The second paragraph of Article 26 is only a corrective measure to address the anomaly that results from a marriage between a Filipino, whose laws do not allow divorce, and a foreign citizen, whose laws allow divorce. The anomaly consists in the Filipino spouse being tied to the marriage while the foreign spouse is free to marry under the laws of his or her country. The correction is made by extending in the Philippines the effect of the foreign divorce decree, which is already effective in the country where it was rendered. The second paragraph of Article 26 of the Family Code is based on this Courts decision in Van Dorn v. Romillo which declared that the Filipino spouse "should not be discriminated against in her own country if the ends of justice are to be served."
The principle in Article 26 of the Family Code applies in a marriage between a Filipino and a foreign citizen who obtains a foreign judgment nullifying the marriage on the ground of bigamy. The Filipino spouse may file a petition abroad to declare the marriage void on the ground of bigamy. The principle in the second paragraph of Article 26 of the Family Code applies because the foreign spouse, after the foreign judgment nullifying the marriage, is capacitated to remarry under the laws of his or her country. If the foreign judgment is not recognized in the Philippines, the Filipino spouse will be discriminated the foreign spouse can remarry while the Filipino spouse cannot remarry.

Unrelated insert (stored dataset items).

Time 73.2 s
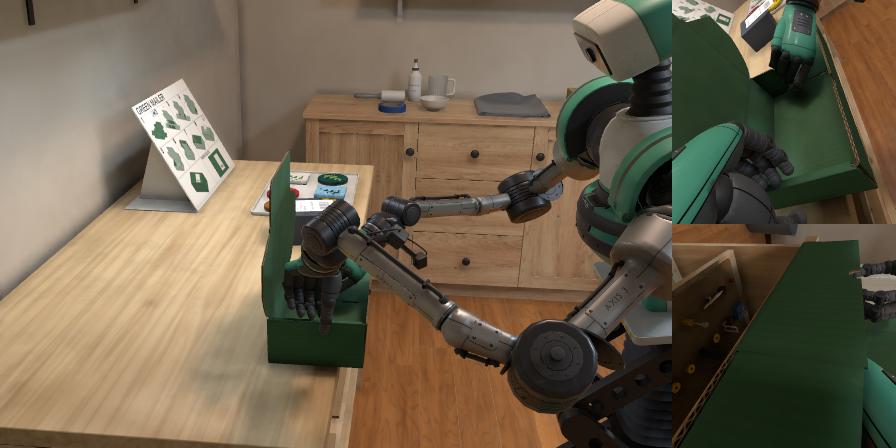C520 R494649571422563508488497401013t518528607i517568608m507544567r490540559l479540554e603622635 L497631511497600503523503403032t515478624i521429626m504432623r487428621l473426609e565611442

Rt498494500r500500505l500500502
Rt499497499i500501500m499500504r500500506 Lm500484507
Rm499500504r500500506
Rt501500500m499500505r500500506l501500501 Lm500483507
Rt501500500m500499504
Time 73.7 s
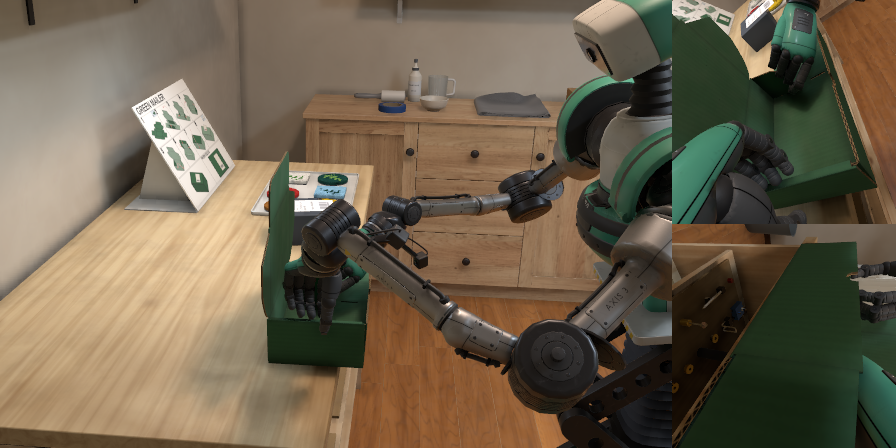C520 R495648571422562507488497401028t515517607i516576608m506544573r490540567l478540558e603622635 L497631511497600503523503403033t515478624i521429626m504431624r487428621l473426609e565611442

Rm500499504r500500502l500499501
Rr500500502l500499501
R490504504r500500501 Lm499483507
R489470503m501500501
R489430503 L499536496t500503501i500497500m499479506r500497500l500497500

Under the second paragraph of Article 26 of the Family Code, Philippine courts are empowered to correct a situation where the Filipino spouse is still tied to the marriage while the foreign spouse is free to marry. Moreover, notwithstanding Article 26 of the Family Code, Philippine courts already have jurisdiction to extend the effect of a foreign judgment in the Philippines to the extent that the foreign judgment does not contravene domestic public policy. A critical difference between the case of a foreign divorce decree and a foreign judgment nullifying a bigamous marriage is that bigamy, as a ground for the nullity of marriage, is fully consistent with Philippine public policy as expressed in Article 35(4) of the Family Code and Article 349 of the Revised Penal Code. The Filipino spouse has the option to undergo full trial by filing a petition for declaration of nullity of marriage under A.M. No. 02-11-10-SC, but this is not the only remedy available to him or her. Philippine courts have jurisdiction to recognize a foreign judgment nullifying a bigamous marriage, without prejudice to a criminal prosecution for bigamy.